User A updates their profile photo. Three seconds later, User A reloads the page and sees their old photo. Ten seconds later, User B sees the old photo. Which consistency guarantee does this scenario violate, and which does it not?
AIt violates linearizability but not read-after-write consistency, because linearizability covers all clients
BIt violates eventual consistency, because the system has not yet converged after a sufficient delay
CIt violates read-after-write consistency (User A saw stale data on their own subsequent read) but not necessarily linearizability (which requires global ordering of all operations)
DIt violates monotonic read consistency because User B saw a value different from what User A saw
Read-after-write consistency is scoped to the writer's own session: after you write, your own reads must see the write. User A's experience (writer not seeing their own update) is a direct RaW violation. User B seeing the old photo is expected under eventual consistency — other clients may see stale data until replication catches up. Linearizability would require all clients to see the write immediately, but RaW makes no such promise about other clients.
Question 2 Multiple Choice
Why is read-after-write consistency dramatically cheaper to implement than linearizability in a replicated database?

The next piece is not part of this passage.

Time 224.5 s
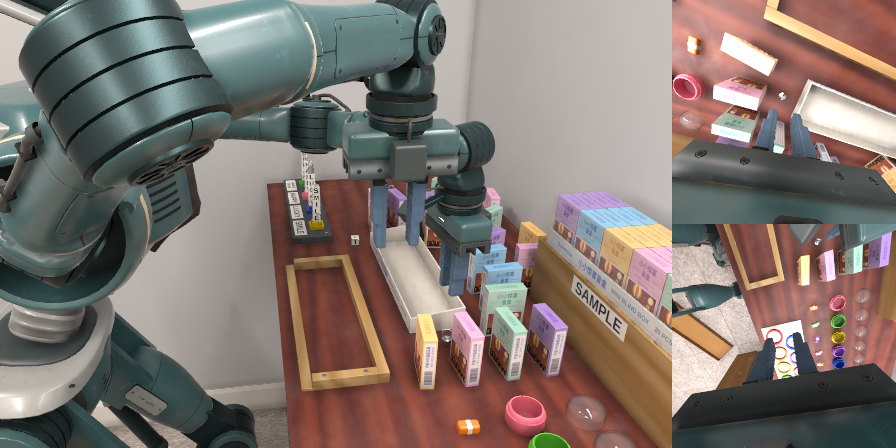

ARaW uses fewer replicas for fault tolerance, reducing the infrastructure cost
BRaW does not require any coordination between nodes, since each client handles its own reads independently
CRaW only requires coordination within a single client's session — routing that client's reads to an up-to-date node — while linearizability requires global ordering of every operation across all clients
DRaW applies only to read operations, so writes proceed without any consistency overhead
Linearizability requires every operation to take effect at a single globally-agreed moment, which demands coordination across all replicas on every read and write. This is expensive in latency and reduces availability. RaW consistency only requires that one client's reads see that client's own writes — a much narrower coordination scope. A simple implementation (route the client to the primary for a short window, or require replicas to have a minimum version before serving reads) achieves this without cross-client synchronization.
Question 3 True / False
Read-after-write consistency guarantees that after you write a value, most clients reading the system will immediately see your write.
TTrue
FFalse
Answer: False
RaW consistency — also called session consistency — only guarantees that *you*, the writer, will see your own subsequent reads reflect the write. Other clients may still see stale data until replication propagates the update. This is what distinguishes RaW from linearizability (which requires all clients to see the write as if it happened atomically at a single point) and even from causal consistency (which propagates visibility to clients that have seen a causally related event).
Question 4 True / False
One correct implementation of read-after-write consistency involves the client tracking the version of its last write and requiring any replica serving its reads to have at least that version before responding.
TTrue
FFalse
Answer: True
Version-based routing is a clean implementation of RaW. The client receives a version token (logical timestamp, LSN, or similar) after each write. On subsequent reads, the client passes this token, and the system either routes the request to a replica that has applied at least that version, or makes the replica wait until it catches up. This ensures the writer always sees their own writes without pinning the client permanently to the primary, allowing reads to return to replicas once replication has propagated.
Question 5 Short Answer
Explain why read-after-write consistency captures the most important user expectation in replicated systems while being much cheaper than strong consistency (linearizability).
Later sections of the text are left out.